The next step is to define a variable, but you don’t need to assign values to it at this stage. There are three common attributes (name, units and dimensions) that are essential for every variable and should always be defined. Other user-defined attributes can be added later as needed.

  • ncvar_def()
    • name
    • units
    • dim

You also have the option to create a dimension with no data values, effectively making it a null dimension. However, you can still set attributes for this dimension to store non-array information.

After defining all the variables, it’s necessary to gather them into a list.

# Define a variable named "T0" with the units "cel" and dimensions dim_lat, dim_lon, and dim_time.
# The missing value for this variable is set to -9999.
var_T0 <- ncvar_def("T0", "cel", list(dim_lat, dim_lon, dim_time), -9999)

# Define a variable named "crs" with no units and no dimensions (empty list).
# This variable is defined as NULL initially.
var_crs <- ncvar_def("crs", "", list(), NULL)
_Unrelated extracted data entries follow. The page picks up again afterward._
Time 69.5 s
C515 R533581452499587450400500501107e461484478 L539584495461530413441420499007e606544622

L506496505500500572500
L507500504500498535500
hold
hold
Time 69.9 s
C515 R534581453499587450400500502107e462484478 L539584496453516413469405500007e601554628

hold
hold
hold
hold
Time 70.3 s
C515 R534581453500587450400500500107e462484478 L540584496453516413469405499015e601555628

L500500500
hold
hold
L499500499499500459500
# Combine variables into a list
vars <- list(var_T0, var_crs)
  • nc.createVariable()
    • name
    • units
    • dim
# Define variables
var_T0 = nc_Create.createVariable("T0", "f4", ("latitude", "longitude", "time"))
var_T0.units = "cel"
var_T0.missing_value = -9999

var_crs = nc_Create.createVariable("crs", "S1")  # Create an empty variable

3.4 Create new empty NetCDF file (R)

You can now create a NetCDF file with the (list of) variables you have:

  • nc_create(filename, vars)
nc_Create <- nc_create("C:\\Lei\\HS_Web\\data_share\\minibeispiel_NetCDF.nc", vars)

3.5 Put the Data

After creating the NetCDF file, it will be an empty file in your local folder. The next step is to populate the file with data for each of the variables. This involves specifying the values for each variable and writing them to the file.

  • ncvar_put()
ncvar_put(nc_Create, var_T0, runif(length(num_Dim_Lat) * length(num_Dim_Lon) * length(num_Dim_Time)))
# Add data to the "T0" variable (random data)
var_T0[:] = np.random.rand(len(num_Dim_Lat), len(num_Dim_Lon), len(num_Dim_Time))

3.6 Put Attributes

When populating a NetCDF file, it’s essential to not only specify the variable data values but also the attributes associated with those variables. Attributes provide crucial metadata that describes the data, such as units, long names, and other relevant information.

  • ncatt_put()

Absolutely, you can set attributes not only for individual variables.

# Add the "long_name" and "EPSG" attributes to the variable "var_crs"
ncatt_put(nc_Create, var_crs, "long_name", "coordinate reference system")
ncatt_put(nc_Create, var_crs, "EPSG", "EPSG:4236")
var_crs.long_name = "coordinate reference system"
var_crs.EPSG = "EPSG:4236"

But also for the entire NetCDF file as global attributes. Global attributes provide overarching information about the dataset, such as its title, source, creation date, and any other relevant details.

# Add the "title" and "author" global attributes to the NetCDF file
ncatt_put(nc_Create, 0, "title", "Multidimensional data example")
ncatt_put(nc_Create, 0, "author", "Kan, Lei, kan.lei@ruhr-uni-bochum.de")
# Add global attributes
nc_Create.title = "Multidimensional data example"
nc_Create.author = "Kan, Lei, kan.lei@ruhr-uni-bochum.de"

3.7 Close

At the end, make sure to close the connections to your NetCDF files.

nc_close(nc_Create)
# Close the NetCDF file
nc_Create.close()

Once you’ve gone through these steps, you’ll have a well-maintained NetCDF file that can be easily used for any further processing, transformations, or visualization.